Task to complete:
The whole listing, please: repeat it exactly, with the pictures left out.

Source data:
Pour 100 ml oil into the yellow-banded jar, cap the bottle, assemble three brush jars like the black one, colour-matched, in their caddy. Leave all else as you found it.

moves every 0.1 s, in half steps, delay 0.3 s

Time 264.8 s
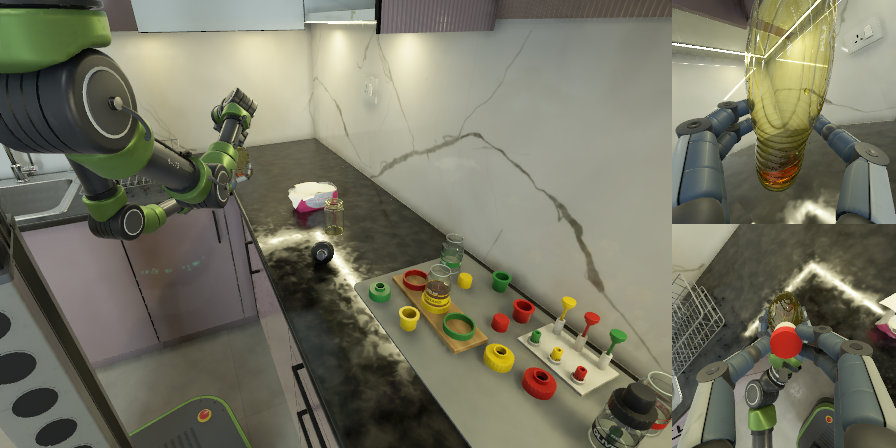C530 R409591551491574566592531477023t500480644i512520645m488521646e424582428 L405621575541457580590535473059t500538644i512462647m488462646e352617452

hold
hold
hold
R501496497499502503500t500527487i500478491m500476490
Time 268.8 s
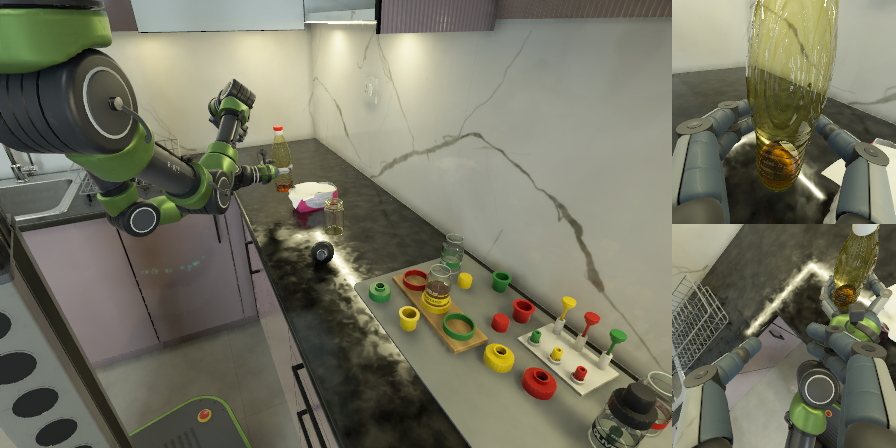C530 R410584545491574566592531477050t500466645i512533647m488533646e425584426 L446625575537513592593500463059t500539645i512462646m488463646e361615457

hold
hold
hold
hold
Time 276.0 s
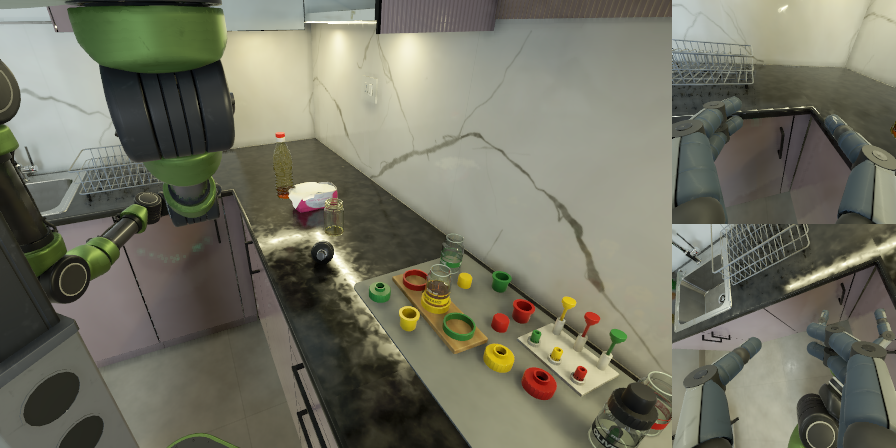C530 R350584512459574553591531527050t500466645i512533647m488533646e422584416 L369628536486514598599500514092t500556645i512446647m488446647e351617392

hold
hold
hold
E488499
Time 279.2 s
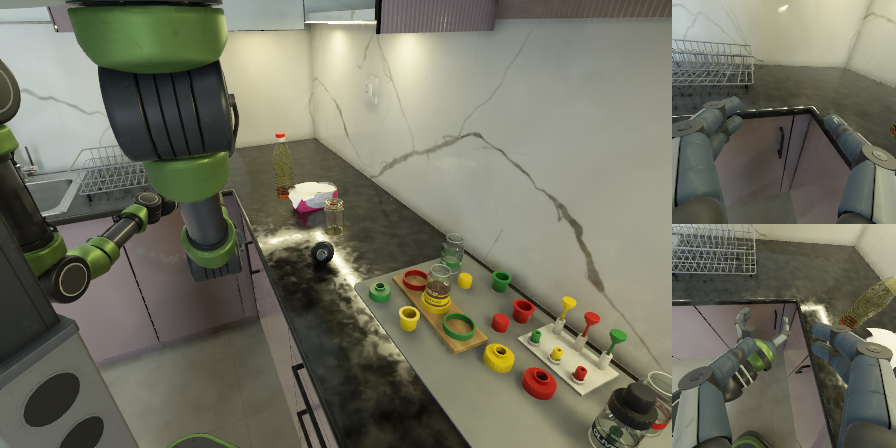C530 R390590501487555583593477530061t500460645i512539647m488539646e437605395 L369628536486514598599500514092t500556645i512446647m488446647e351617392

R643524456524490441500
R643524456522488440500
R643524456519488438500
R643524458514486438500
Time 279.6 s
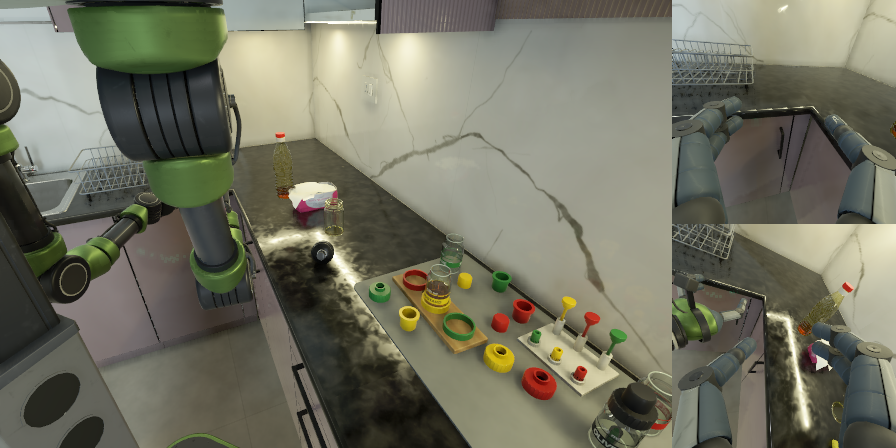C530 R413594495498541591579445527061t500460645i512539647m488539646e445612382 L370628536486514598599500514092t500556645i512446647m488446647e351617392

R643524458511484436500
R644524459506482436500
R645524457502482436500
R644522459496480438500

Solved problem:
Pour 100 ml oil into the yellow-banded jar, cap the bottle, assemble three brush jars like the black one, colour-matched, in their caddy. Leave all else as you found it.

moves every 0.1 s, in half steps, delay 0.3 s

Time 264.8 s
C530 R409591551491574566592531477023t500480644i512520645m488521646e424582428 L405621575541457580590535473059t500538644i512462647m488462646e352617452

hold
hold
hold
R501496497499502503500t500527487i500478491m500476490
Time 268.8 s
C530 R410584545491574566592531477050t500466645i512533647m488533646e425584426 L446625575537513592593500463059t500539645i512462646m488463646e361615457

hold
hold
hold
hold
Time 276.0 s
C530 R350584512459574553591531527050t500466645i512533647m488533646e422584416 L369628536486514598599500514092t500556645i512446647m488446647e351617392

hold
hold
hold
E488499
Time 279.2 s
C530 R390590501487555583593477530061t500460645i512539647m488539646e437605395 L369628536486514598599500514092t500556645i512446647m488446647e351617392

R643524456524490441500
R643524456522488440500
R643524456519488438500
R643524458514486438500
Time 279.6 s
C530 R413594495498541591579445527061t500460645i512539647m488539646e445612382 L370628536486514598599500514092t500556645i512446647m488446647e351617392

R643524458511484436500
R644524459506482436500
R645524457502482436500
R644522459496480438500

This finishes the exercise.